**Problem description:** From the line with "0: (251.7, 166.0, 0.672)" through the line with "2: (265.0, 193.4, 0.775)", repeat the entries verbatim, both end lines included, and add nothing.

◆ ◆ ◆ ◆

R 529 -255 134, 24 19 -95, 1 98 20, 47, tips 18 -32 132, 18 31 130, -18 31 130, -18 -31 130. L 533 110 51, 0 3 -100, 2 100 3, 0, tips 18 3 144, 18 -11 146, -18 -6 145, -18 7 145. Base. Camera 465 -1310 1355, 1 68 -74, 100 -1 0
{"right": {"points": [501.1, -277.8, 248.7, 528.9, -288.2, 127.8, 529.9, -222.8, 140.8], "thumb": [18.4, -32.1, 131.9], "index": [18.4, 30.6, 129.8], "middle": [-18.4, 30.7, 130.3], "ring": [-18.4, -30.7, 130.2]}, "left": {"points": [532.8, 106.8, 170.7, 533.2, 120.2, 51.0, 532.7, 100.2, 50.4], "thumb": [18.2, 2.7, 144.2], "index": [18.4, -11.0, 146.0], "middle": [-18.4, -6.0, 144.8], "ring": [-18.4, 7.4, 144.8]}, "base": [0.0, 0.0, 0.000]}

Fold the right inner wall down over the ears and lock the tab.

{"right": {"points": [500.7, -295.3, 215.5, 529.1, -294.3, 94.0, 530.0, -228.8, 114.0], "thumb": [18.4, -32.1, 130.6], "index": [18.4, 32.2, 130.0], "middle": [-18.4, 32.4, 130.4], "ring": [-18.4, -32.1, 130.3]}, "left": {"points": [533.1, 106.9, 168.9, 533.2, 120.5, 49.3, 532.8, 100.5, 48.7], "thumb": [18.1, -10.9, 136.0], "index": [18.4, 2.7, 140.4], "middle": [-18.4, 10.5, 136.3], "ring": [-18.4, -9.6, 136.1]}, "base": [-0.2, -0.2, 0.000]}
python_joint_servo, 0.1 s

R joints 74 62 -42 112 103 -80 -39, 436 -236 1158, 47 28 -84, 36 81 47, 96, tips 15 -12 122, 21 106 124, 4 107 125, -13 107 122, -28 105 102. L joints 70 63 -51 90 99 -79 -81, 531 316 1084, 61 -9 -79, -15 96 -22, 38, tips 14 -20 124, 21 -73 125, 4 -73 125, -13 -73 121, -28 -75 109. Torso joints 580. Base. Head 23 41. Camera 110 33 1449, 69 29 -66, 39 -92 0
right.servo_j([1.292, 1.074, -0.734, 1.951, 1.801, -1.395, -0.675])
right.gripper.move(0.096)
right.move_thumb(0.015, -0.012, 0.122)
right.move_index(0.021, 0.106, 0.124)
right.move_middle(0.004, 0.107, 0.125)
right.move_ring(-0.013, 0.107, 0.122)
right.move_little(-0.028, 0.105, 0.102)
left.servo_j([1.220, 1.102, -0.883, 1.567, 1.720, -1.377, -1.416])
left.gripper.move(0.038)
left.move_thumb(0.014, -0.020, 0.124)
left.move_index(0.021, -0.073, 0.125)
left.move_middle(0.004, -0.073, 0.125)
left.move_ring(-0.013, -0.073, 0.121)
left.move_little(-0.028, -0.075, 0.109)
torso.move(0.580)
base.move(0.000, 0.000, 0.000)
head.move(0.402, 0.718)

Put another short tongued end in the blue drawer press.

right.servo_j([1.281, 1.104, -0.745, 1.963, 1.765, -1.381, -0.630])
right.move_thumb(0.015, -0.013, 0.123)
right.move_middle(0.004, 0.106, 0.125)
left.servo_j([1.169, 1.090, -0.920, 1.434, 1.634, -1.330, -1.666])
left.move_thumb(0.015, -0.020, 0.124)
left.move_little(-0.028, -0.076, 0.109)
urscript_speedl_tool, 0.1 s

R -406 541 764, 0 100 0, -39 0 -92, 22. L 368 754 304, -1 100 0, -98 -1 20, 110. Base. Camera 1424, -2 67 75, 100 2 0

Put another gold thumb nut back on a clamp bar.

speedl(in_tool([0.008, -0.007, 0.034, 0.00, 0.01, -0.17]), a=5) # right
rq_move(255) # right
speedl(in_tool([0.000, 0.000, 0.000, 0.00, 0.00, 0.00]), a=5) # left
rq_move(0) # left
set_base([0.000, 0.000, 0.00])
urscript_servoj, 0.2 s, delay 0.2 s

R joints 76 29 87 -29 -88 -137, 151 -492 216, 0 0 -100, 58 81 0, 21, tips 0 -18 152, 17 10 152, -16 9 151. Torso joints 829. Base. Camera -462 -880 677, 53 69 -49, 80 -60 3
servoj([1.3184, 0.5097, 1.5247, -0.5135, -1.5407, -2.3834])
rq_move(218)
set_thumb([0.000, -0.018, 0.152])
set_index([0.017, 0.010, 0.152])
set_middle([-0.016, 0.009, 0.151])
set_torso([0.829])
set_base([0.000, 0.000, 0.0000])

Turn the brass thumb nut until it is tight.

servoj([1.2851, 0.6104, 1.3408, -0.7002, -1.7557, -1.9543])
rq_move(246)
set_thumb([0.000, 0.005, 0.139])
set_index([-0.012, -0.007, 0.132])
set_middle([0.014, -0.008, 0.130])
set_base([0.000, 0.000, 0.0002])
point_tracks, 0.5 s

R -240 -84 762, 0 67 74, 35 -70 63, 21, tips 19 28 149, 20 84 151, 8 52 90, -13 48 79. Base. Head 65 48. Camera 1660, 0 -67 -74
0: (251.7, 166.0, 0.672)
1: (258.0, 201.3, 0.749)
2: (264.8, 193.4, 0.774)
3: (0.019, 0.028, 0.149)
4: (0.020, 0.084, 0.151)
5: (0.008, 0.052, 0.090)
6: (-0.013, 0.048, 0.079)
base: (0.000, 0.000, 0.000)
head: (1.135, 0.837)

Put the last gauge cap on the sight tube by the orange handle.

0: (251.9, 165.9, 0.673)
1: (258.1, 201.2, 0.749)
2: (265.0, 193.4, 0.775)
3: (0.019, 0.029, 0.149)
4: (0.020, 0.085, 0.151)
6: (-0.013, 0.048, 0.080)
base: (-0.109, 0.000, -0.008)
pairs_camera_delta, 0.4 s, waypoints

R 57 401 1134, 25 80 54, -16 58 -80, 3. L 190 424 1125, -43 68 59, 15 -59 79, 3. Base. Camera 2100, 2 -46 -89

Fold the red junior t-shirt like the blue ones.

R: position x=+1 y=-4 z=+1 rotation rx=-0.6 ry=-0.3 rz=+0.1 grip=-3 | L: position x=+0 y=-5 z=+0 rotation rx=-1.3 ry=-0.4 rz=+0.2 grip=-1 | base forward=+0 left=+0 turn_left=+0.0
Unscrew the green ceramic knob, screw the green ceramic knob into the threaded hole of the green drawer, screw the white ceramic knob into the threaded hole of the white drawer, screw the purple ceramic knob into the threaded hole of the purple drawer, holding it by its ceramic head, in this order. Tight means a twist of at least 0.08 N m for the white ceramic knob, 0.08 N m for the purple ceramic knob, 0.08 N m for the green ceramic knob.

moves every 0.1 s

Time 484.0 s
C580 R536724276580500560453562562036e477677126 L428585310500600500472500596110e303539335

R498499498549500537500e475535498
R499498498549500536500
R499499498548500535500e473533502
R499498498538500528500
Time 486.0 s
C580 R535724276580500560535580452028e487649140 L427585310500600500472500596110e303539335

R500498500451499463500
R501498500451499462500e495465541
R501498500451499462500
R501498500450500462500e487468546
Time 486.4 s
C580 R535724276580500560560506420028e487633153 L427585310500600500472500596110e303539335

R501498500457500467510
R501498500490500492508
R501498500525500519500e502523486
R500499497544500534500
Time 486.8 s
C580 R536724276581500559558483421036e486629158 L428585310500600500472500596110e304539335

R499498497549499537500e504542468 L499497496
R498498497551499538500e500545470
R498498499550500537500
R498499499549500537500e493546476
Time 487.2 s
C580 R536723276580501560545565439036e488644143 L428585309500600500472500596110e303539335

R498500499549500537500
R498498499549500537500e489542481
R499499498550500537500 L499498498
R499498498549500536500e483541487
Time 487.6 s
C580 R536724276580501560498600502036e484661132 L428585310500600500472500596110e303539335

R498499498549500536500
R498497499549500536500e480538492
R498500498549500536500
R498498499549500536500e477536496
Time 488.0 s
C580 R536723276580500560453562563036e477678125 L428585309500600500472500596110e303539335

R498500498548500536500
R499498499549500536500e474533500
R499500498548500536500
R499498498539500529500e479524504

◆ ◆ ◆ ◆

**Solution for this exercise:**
0: (251.7, 166.0, 0.672)
1: (258.0, 201.3, 0.749)
2: (264.8, 193.4, 0.774)
3: (0.019, 0.028, 0.149)
4: (0.020, 0.084, 0.151)
5: (0.008, 0.052, 0.090)
6: (-0.013, 0.048, 0.079)
base: (0.000, 0.000, 0.000)
head: (1.135, 0.837)

Put the last gauge cap on the sight tube by the orange handle.

0: (251.9, 165.9, 0.673)
1: (258.1, 201.2, 0.749)
2: (265.0, 193.4, 0.775)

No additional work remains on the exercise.